Costly oil sparks interest in
Tuesday, April 18, 2006
Tuesday, April 18, 2006
By Tom Cahill
PARIS - As energy prices soar, investors are taking a closer look at the makers of alternative power sources like ethanol and windmills.
The growing interest comes at a time when some of the biggest names in technology, including Bill Gates, chairman of Microsoft, are pouring money into companies that could help wean consumers from their dependence on oil.
Source: International Herald Tribune
"We`re finally at a point where some of the alternate energy sources that are more environmentally friendly are worth taking a look at," said David Shaw, whose D.E. Shaw hedge fund manages about $20 billion and is planning to increase its stake in windmills. "We`re interested in cleaning up the environment at the same time as we make money for investors."
Record oil prices are accelerating the push. Demand for fuels made from corn, sugar and soybeans will quadruple in the next three decades, a period when oil use will increase by less than 60 percent, the International Energy Agency estimated.
Diapason Commodities Management, a Swiss-based fund manager that oversees $4 billion, plans to raise $500 million for a biofuels fund that the company started this month.
Shares of Pacific Ethanol, in which Gates`s Cascade Investments plans to buy a stake this month, have soared 20- fold in the past two years, valuing the seller of corn-based fuel additives at $894 million.
The Bloomberg World Energy-Alternative Sources index, which tracks Bonn-based SolarWorld and 14 other stocks, has jumped 33 percent in 2006 and reached a record earlier this month.
Stock in Archer Daniels Midland of Decatur, Illinois, the world`s largest ethanol maker, is up 49 percent so far this year. Green Plains Renewable Energy, a Las Vegas-based company that is building an ethanol plant in Shenandoah, Iowa, that will handle 50 million gallons per year, is up 37 percent since it started trading last month. And Xethanol, a New York-based ethanol company, has risen 162 percent this year, valuing the company at $175 million.
New stock offerings are coming.
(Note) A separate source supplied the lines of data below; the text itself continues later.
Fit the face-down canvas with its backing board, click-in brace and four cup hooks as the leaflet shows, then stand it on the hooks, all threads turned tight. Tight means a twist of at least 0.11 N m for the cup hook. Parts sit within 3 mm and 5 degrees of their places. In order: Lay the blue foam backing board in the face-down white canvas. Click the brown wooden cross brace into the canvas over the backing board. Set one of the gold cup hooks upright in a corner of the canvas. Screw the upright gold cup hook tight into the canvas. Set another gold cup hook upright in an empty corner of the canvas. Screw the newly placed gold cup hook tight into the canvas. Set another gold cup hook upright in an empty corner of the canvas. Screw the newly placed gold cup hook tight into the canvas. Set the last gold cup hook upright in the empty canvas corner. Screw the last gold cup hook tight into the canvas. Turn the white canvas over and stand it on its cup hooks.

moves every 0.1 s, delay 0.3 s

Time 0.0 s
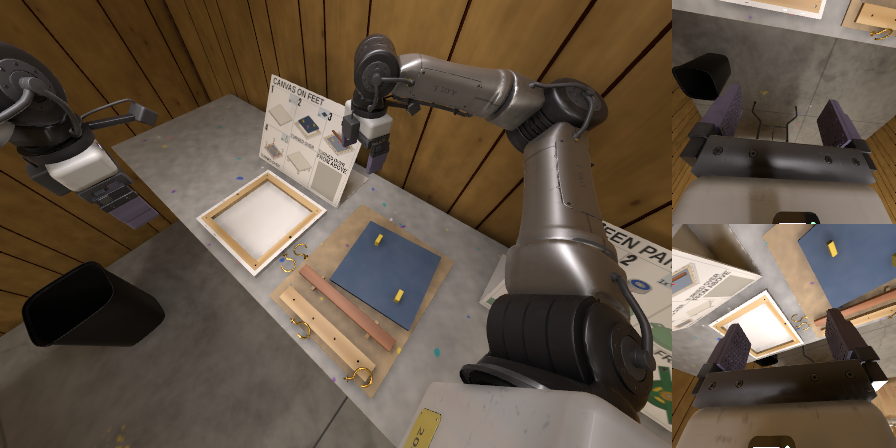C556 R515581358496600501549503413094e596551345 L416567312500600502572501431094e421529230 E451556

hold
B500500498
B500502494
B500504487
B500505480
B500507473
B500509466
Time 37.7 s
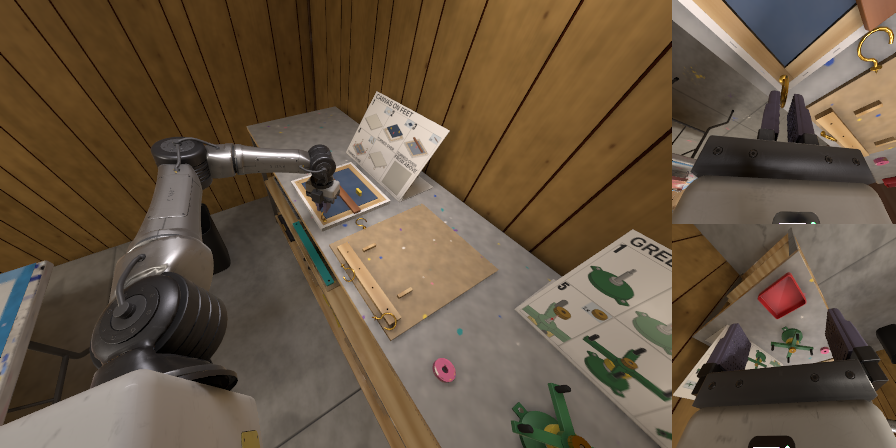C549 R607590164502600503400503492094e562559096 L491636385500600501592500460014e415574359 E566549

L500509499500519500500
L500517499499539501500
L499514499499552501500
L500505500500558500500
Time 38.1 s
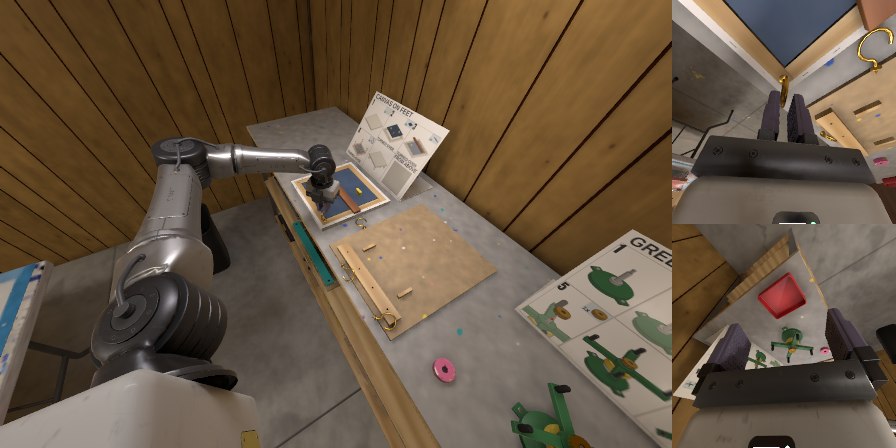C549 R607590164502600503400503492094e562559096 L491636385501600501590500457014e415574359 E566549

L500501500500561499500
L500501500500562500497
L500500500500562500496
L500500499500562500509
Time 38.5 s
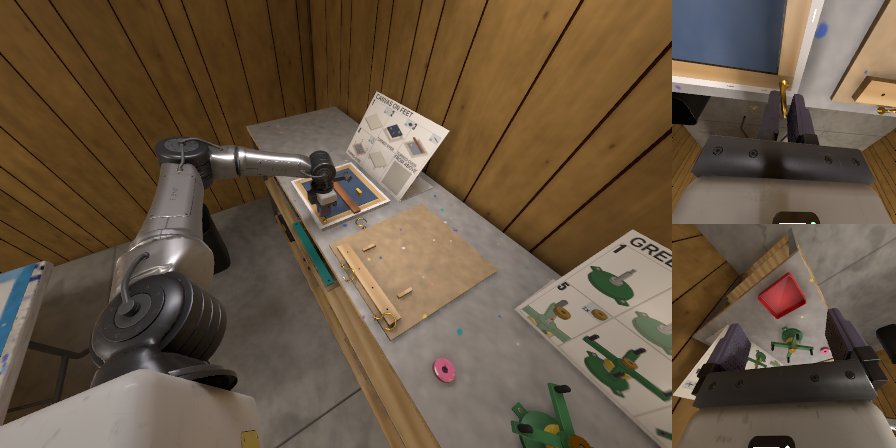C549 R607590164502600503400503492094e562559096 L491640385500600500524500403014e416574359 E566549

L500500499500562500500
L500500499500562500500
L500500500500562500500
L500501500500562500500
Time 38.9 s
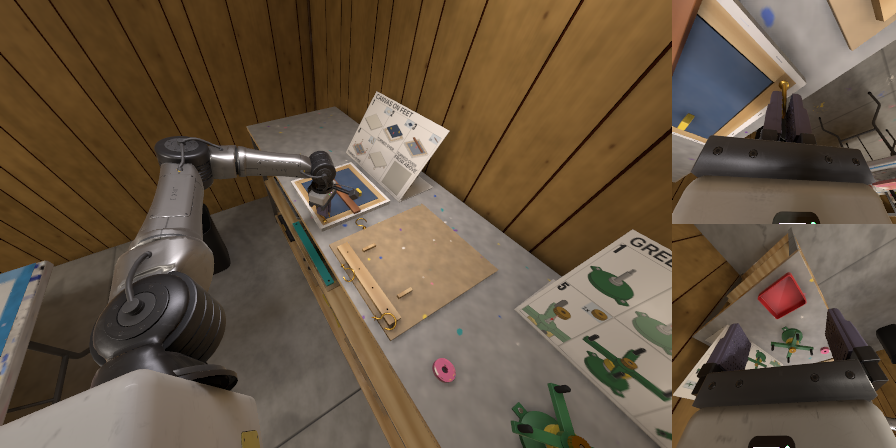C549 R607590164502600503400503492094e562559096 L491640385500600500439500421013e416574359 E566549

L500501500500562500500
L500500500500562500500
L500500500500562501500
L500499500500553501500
VeraSun Energy, in Brookings, South Dakota, and Aventine Renewable Energy Holdings of Pekin, Illinois, both filed for initial offerings last month.
The average U.S. ethanol price has almost doubled to $2.44 a gallon in the past year. Wholesale gasoline prices have gained 39 percent.
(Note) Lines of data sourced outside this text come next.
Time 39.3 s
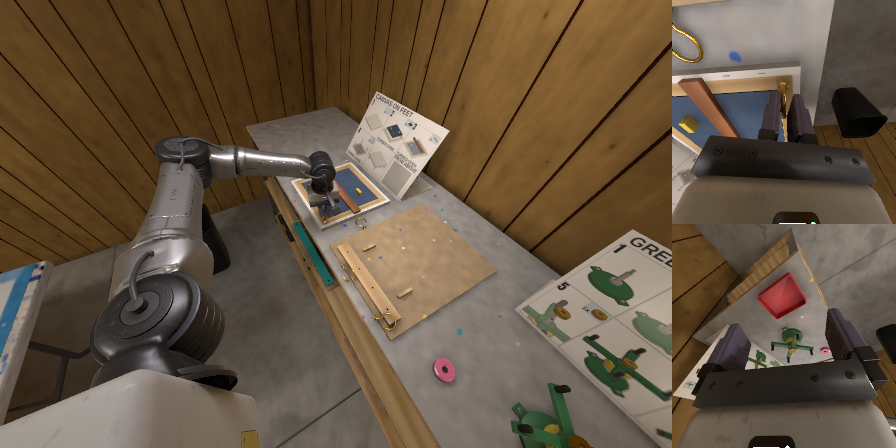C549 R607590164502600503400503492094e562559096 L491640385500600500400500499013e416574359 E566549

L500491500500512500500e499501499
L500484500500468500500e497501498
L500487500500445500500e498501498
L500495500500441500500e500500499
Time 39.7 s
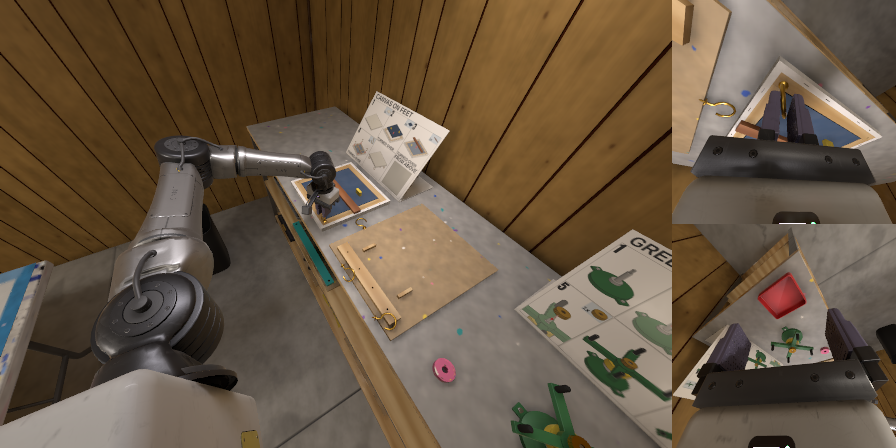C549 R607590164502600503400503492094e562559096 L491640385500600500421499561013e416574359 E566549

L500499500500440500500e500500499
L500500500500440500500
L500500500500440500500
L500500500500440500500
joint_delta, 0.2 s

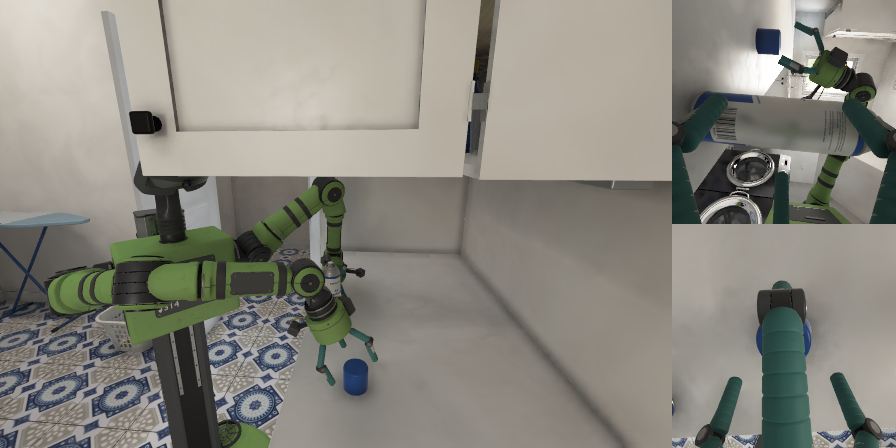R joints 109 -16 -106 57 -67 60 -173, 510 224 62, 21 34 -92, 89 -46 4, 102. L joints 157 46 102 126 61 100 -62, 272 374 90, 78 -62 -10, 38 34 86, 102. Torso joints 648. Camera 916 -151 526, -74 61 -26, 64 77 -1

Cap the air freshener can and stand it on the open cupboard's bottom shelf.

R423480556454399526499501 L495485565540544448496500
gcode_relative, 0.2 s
"It`s great when you can put that crop into your gas tank," Hugh Grant, chief executive of Monsanto, the world`s largest developer of genetically modified seeds, said in a recent interview. "With $70 oil, bio-ethanol is here to stay."
Crude prices in New York this year have averaged about $64 a barrel, up 26 percent from last year. After reaching $69.60 a barrel on April 12, prices are just shy of last year`s post- hurricane record - $70.85 set Aug. 30.
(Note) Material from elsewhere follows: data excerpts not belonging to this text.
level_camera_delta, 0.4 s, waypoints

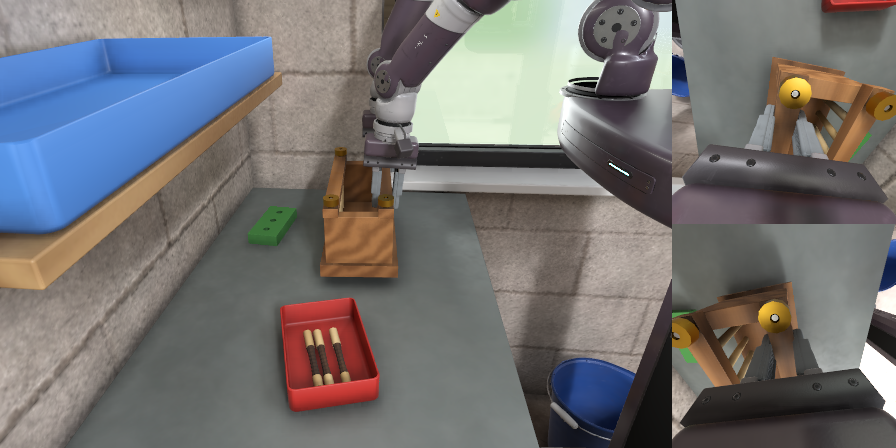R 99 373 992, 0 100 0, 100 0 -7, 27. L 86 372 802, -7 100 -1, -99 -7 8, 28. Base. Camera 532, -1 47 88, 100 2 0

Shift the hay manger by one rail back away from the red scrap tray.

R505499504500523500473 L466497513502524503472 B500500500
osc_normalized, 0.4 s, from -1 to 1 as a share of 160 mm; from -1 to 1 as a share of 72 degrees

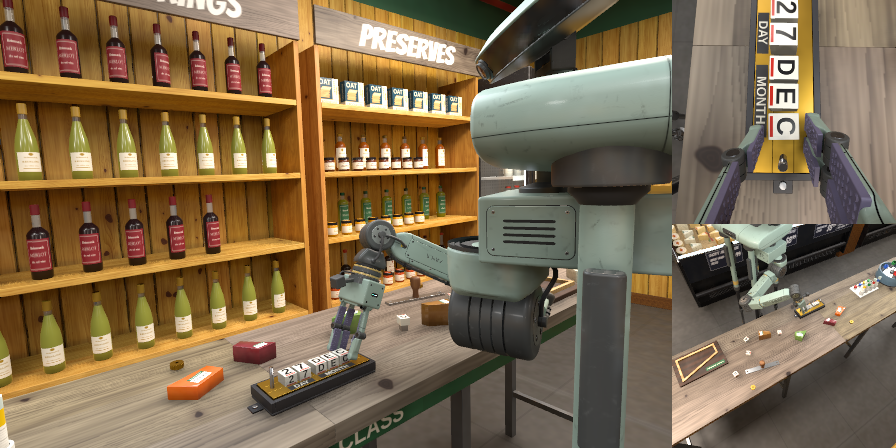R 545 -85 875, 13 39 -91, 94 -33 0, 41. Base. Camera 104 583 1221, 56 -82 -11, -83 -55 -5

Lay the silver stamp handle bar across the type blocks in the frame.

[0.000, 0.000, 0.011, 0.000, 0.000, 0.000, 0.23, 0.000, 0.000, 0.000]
President George W. Bush in his State of the Union address on Jan. 31 said ethanol could become a practical alternative in six years.
"Ethanol is a huge market," said Vinod Khosla, founder of Sun Microsystems, who is privately financing ethanol fuel research. "I think it can replace all of our petroleum needs, or at least a majority. That creates a big opportunity that`s very susceptible to technology."
Khosla Ventures plans to invest about 40 percent of its capital in alternative energy; Khosla declined to detail how much he is investing or the size of the fund. He also is co-chairman of a group that has proposed a ballot initiative in California that would tax oil extraction and use some of the proceeds for alternate energy.
"Energy has got to be one of the top five problems the world faces, and it`s been frustrating to watch activists and politicians fail to solve the problem," said Robert Metcalfe, the co-founder of 3Com of Marlborough, Massachusetts. "Now it`s time for the entrepreneurs and scientists to give it a try." He is testing a system to convert smokestack emissions into power-plant fuels in his current role as general partner of Polaris Venture Partners in Waltham, Massachusetts.
Polaris is dedicating part of its newest fund`s $1 billion to clean-energy technology. The group, which has $3 billion under management, said April 11 that it made a $6.8 million investment in GreenFuel Technologies, which is developing ways to feed carbon dioxide emissions to algae that then can be converted into fuels. The investment is Polaris`s first in clean fuels.
"The markets for the products are huge," said Metcalfe, who led the Xerox research team that invented Ethernet, a personal computer networking standard, in 1973. "If you can get it right, it`s really a market that`s infinite."